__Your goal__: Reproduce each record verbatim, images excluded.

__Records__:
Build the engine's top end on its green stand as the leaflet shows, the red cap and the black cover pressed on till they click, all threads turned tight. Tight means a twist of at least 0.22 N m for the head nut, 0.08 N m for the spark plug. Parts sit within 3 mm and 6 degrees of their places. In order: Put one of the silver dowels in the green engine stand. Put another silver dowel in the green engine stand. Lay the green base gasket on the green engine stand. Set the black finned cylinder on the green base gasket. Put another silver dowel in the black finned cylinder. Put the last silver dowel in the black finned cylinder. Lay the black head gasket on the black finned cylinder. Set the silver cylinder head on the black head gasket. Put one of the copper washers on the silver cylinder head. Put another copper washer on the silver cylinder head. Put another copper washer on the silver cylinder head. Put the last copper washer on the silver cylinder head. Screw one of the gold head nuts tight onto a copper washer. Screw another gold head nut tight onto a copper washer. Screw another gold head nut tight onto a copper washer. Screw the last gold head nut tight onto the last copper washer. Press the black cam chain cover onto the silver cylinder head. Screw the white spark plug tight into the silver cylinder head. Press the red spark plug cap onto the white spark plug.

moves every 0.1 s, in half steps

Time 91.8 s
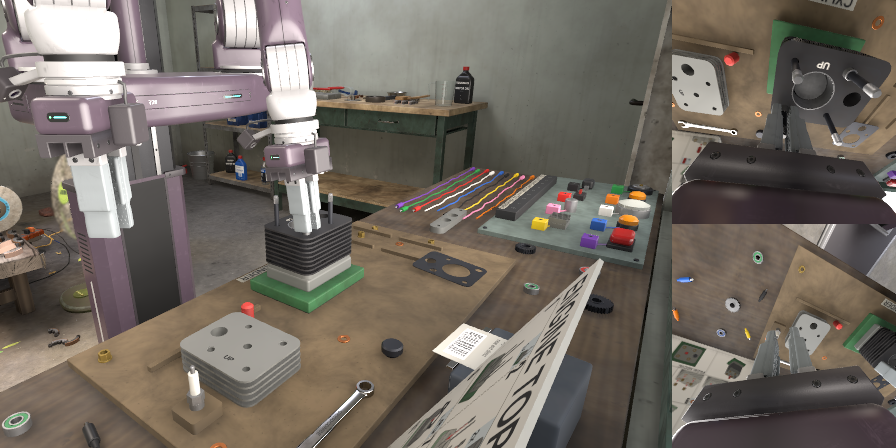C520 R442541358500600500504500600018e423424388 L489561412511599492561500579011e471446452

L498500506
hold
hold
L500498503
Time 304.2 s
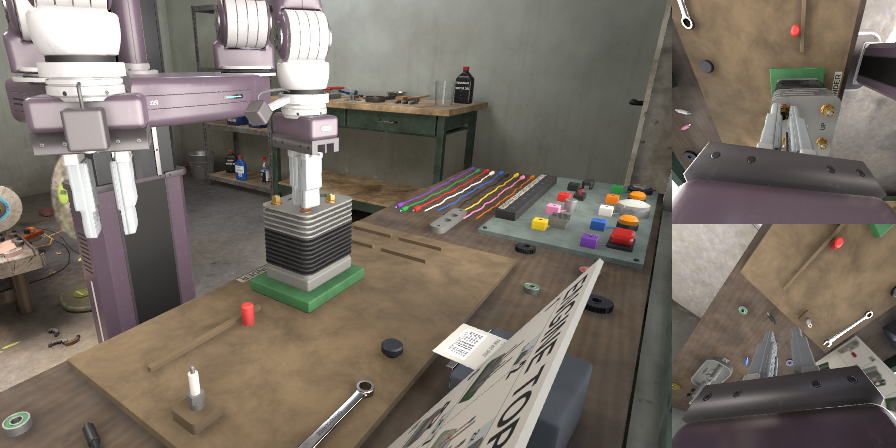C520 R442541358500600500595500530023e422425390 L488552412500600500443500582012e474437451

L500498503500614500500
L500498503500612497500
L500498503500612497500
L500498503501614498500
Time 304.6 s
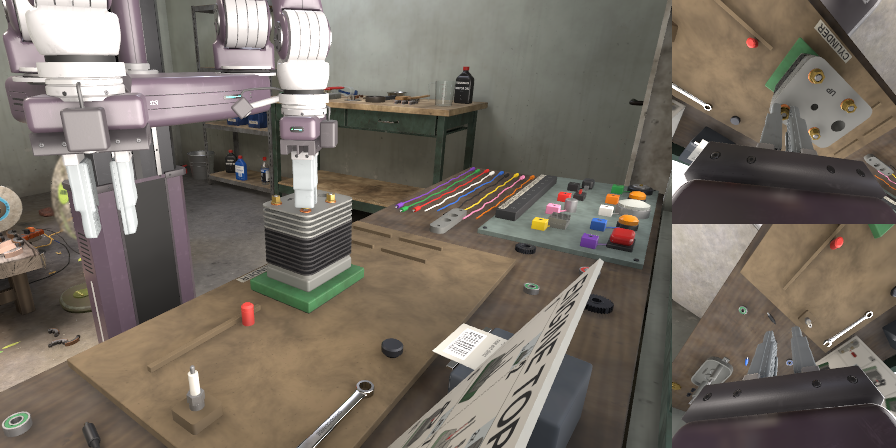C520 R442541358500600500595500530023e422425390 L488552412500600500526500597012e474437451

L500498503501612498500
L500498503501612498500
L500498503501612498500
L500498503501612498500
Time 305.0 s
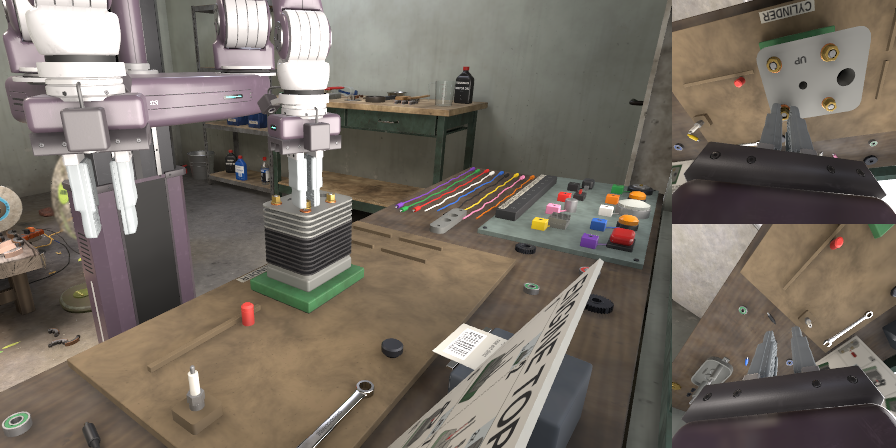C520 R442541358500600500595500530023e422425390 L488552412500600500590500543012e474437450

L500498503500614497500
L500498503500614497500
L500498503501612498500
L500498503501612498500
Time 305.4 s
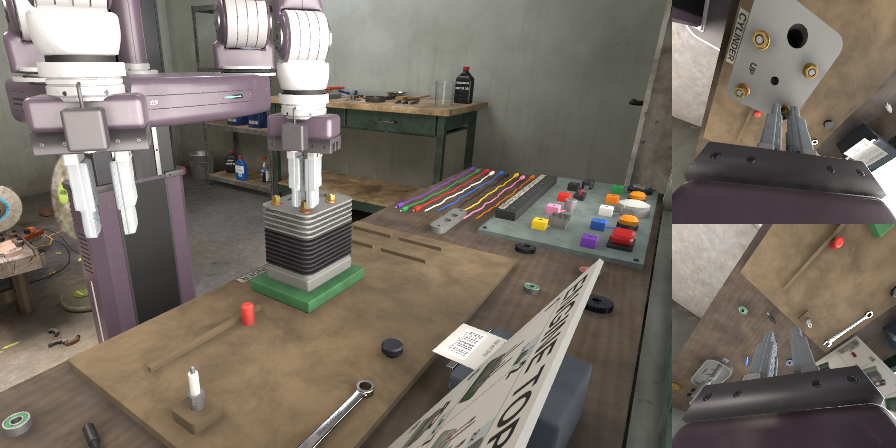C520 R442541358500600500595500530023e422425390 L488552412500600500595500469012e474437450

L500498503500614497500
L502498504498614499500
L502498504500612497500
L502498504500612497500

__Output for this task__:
Build the engine's top end on its green stand as the leaflet shows, the red cap and the black cover pressed on till they click, all threads turned tight. Tight means a twist of at least 0.22 N m for the head nut, 0.08 N m for the spark plug. Parts sit within 3 mm and 6 degrees of their places. In order: Put one of the silver dowels in the green engine stand. Put another silver dowel in the green engine stand. Lay the green base gasket on the green engine stand. Set the black finned cylinder on the green base gasket. Put another silver dowel in the black finned cylinder. Put the last silver dowel in the black finned cylinder. Lay the black head gasket on the black finned cylinder. Set the silver cylinder head on the black head gasket. Put one of the copper washers on the silver cylinder head. Put another copper washer on the silver cylinder head. Put another copper washer on the silver cylinder head. Put the last copper washer on the silver cylinder head. Screw one of the gold head nuts tight onto a copper washer. Screw another gold head nut tight onto a copper washer. Screw another gold head nut tight onto a copper washer. Screw the last gold head nut tight onto the last copper washer. Press the black cam chain cover onto the silver cylinder head. Screw the white spark plug tight into the silver cylinder head. Press the red spark plug cap onto the white spark plug.

moves every 0.1 s, in half steps

Time 91.8 s
C520 R442541358500600500504500600018e423424388 L489561412511599492561500579011e471446452

L498500506
hold
hold
L500498503
Time 304.2 s
C520 R442541358500600500595500530023e422425390 L488552412500600500443500582012e474437451

L500498503500614500500
L500498503500612497500
L500498503500612497500
L500498503501614498500
Time 304.6 s
C520 R442541358500600500595500530023e422425390 L488552412500600500526500597012e474437451

L500498503501612498500
L500498503501612498500
L500498503501612498500
L500498503501612498500
Time 305.0 s
C520 R442541358500600500595500530023e422425390 L488552412500600500590500543012e474437450

L500498503500614497500
L500498503500614497500
L500498503501612498500
L500498503501612498500
Time 305.4 s
C520 R442541358500600500595500530023e422425390 L488552412500600500595500469012e474437450

L500498503500614497500
L502498504498614499500
L502498504500612497500
L502498504500612497500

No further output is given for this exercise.